SAN DIEGO—In an elegant and engaging presentation that used concepts from evolutionary medicine to provide novel insights into the pathophysiology of chronic inflammatory diseases, Rainer H. Straub, MD, professor of medicine in the lab of experimental rheumatology and neuroendocrine immunology in the department of internal medicine, division of rheumatology, at University Hospital in Regensburg, Germany, honored the memory of Philip S. Hench, MD, during his delivery of the 2013 Hench Lecture at the at the 2013 ACR/ARHP Annual Meeting. [Editor’s Note: This session was recorded and is available via ACR SessionSelect at www.rheumatology.org.] He showed how the scientific mind works through a hypothesis to arrive at some theoretical possibilities on the mysterious workings of the human body in chronic inflammation.
“In a thoughtful and integrative approach, Dr.

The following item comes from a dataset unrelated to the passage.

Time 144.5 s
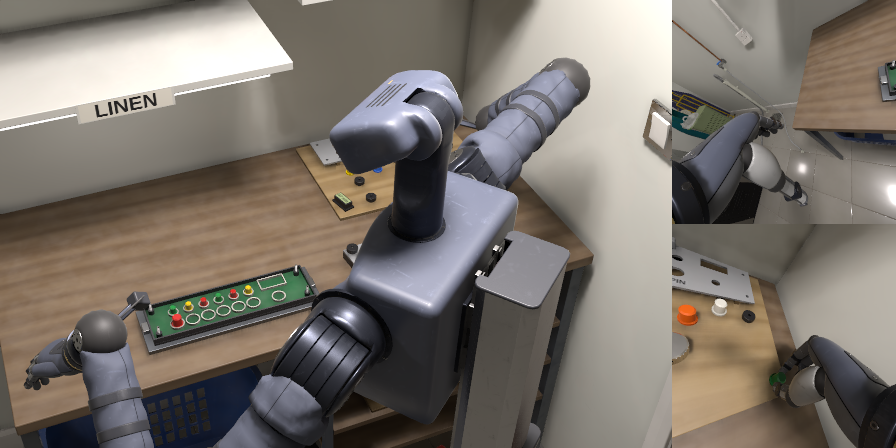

Straub advanced the hypothesis that the consequences to the body of chronic inflammatory disease result from prolonged energy requirements of an activated immune system,” said Eric Matteson, MD, chair of the department of rheumatology and professor of medicine at the Mayo Clinic in Rochester, Minn., who moderated the session. “By integrating new insights with studies of metabolism, neuroendocrinology, and immunology, the new model explains the sometimes baffling symptomatology of autoimmune disease.”

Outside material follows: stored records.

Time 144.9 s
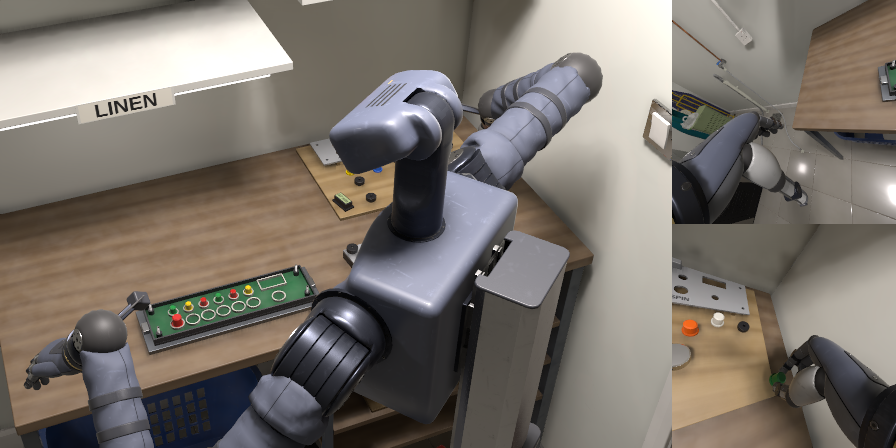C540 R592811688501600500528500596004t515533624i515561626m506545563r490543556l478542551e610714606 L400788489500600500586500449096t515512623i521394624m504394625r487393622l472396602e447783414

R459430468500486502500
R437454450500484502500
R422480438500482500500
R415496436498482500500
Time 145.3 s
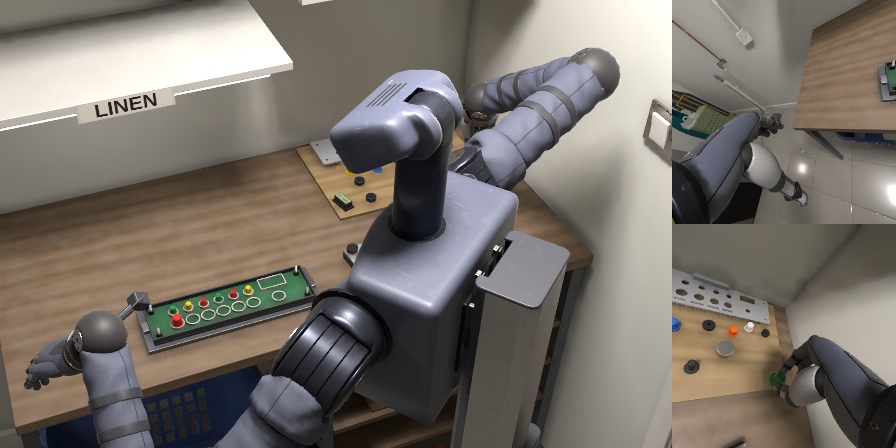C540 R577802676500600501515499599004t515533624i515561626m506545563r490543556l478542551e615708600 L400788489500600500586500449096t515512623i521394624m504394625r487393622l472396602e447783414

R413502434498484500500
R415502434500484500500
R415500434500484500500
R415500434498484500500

What does the hypothesis or new model proposed by Dr. Straub contribute to an understanding of the pathophysiology of chronic inflammatory diseases? The following are some of the steps he walked participants through to explain this new model.
Etiology of Chronic Inflammatory Diseases: Systemic Response
Dr. Straub introduced first the idea of a systemic response as a potential etiological factor in chronic inflammatory diseases (CIDs). Although classic etiological factors of CIDs focus on local inflammation (e.g., the immune system), with the underlying understanding that the dangerous molecules involved in local inflammation remain local and don’t get into the body’s system, Dr. Straub said that inflammatory factors can spill over to the central nervous system or to endocrine glands either through cytokines, such as interleukin (IL) 6 in circulation, or via sensory nerve fibers and activate the sympathetic nervous system and the hypothalamic-pituitary-adrenal axis while shutting down other pathways (e.g., gonadal axis). He provided examples to show that there is crosstalk between local inflammation in tissue and the central nervous system and endocrine organs, and that this crosstalk has influence but is relatively nonspecific (i.e., it is observed in many CIDs).
In answering why there is a systemic response, he focused on the high level of energy consumed when the immune system is activated, indicating that inflammation needs a lot of energy-rich fuels. Regulation of energy, he said, depends on two super systems in the body—the brain and muscles that consume energy during the day and the immune system that consumes energy primarily at night.